After the backlash, SigEp changed its charity to the National Multiple Sclerosis Society, keeping the original date.

David Hupp, SGA’s senator for disabled students, and an autistic disability advocate said the language of “curing autism,”  that TACA uses is very problematic, and a type of therapy the organization promotes: applied behavior analysis therapy, can also be very harmful.

“Autism is not a disease,” Hupp said. “It’s not something that can be cured. And arguably, it’s not even a disorder.” 

There are a lot of resources for autistic people and their families — and many of them are a “mixed bag,” Hupp said. Often, he finds himself recommending books or resources but giving stipulations and disclaimers to certain parts.

This kind of situation isn’t special, Grace Koehler, a freshman at DePaul, said. It’s just the latest example of an all-too-common problem. 

“It’s not an uncommon mistake with conversations around autism,” Koehler said. “Autistic people are so rarely included in those conversations.
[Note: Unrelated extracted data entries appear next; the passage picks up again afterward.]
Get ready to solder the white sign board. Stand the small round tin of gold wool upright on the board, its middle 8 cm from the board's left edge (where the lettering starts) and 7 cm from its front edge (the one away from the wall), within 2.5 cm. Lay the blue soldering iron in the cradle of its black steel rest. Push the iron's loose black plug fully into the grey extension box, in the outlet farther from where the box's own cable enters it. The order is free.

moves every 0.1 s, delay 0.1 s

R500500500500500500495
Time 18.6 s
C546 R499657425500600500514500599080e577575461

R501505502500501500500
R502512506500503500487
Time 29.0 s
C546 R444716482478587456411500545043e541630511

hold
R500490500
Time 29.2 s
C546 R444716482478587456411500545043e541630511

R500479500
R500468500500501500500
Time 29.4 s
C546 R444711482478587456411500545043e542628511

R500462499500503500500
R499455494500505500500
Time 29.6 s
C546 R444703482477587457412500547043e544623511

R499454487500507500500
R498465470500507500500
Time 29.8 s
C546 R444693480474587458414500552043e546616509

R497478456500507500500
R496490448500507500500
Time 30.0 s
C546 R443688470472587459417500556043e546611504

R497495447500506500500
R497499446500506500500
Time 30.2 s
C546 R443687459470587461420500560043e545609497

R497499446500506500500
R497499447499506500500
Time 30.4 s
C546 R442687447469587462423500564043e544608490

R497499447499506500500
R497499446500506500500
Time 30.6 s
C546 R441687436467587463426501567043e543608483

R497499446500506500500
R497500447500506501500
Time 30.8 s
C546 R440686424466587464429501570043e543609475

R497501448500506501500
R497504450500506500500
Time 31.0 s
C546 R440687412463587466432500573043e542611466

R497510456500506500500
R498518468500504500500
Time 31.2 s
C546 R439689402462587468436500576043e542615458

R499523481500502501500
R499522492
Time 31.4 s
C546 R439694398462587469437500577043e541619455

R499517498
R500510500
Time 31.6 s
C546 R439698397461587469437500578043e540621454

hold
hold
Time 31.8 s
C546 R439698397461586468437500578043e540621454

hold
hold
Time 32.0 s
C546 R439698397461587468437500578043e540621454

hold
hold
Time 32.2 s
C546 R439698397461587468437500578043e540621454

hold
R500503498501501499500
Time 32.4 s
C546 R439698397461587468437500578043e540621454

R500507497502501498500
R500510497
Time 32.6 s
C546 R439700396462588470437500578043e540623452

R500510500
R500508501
And like, it’s not a coincidence, I think, that the people who were picking these organizations were members of the fraternity… it’s an environment that is based so heavily on a person’s ability to be social and to excel in a social environment… It’s unsurprising that there’s also a wider idea that there’s  a specific way to interact.”

So how can students help autistic students? 

Hupp said people can start with the way they refer to autistic people, using identity-first language to say “ausitic people” instead of “people with autism” and trying to avoid use words that can create a sense of “othering” autistic people.  

“I would say, be accommodating,” Hupp added. “Think about examining ways that you might contribute to people who are diverse in those ways, feeling left out and make a better effort to include them socially, and otherwise. Make them feel more comfortable.” 

Koehler suggested students support organizations by and for autistic people.

“It’d be really neat if we could get more of a conversation started and have people realize that it’s okay to be this way and it’s fine to interact with all kinds of people and makes you know less of a person, if you have different social behaviors than what’s widely accepted. “

“I’m not a charity case. If you want to treat me like one, hit me up. I can give you my Venmo,” Koehler said, laughing, “But there’s this misunderstanding that comes from a fundamental lack of considering autistic people as human and that’s something you see with a lot of marginalized groups historically, and that’s something you see with disabled people. So it’s an issue of human rights, not necessarily one of like, a disorder or a cure.”